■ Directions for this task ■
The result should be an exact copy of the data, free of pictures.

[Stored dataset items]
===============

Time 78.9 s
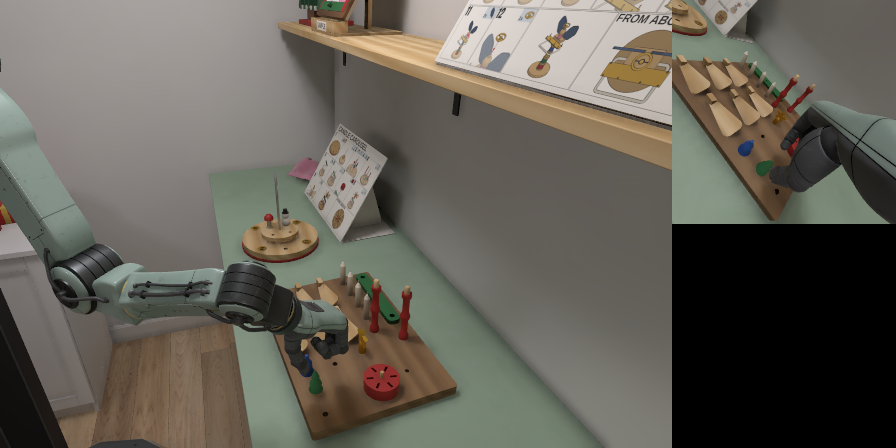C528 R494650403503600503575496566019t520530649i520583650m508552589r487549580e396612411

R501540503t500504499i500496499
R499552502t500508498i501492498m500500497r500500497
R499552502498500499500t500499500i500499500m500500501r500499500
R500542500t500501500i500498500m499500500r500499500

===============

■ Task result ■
Time 78.9 s
C528 R494650403503600503575496566019t520530649i520583650m508552589r487549580e396612411

R501540503t500504499i500496499
R499552502t500508498i501492498m500500497r500500497
R499552502498500499500t500499500i500499500m500500501r500499500
R500542500t500501500i500498500m499500500r500499500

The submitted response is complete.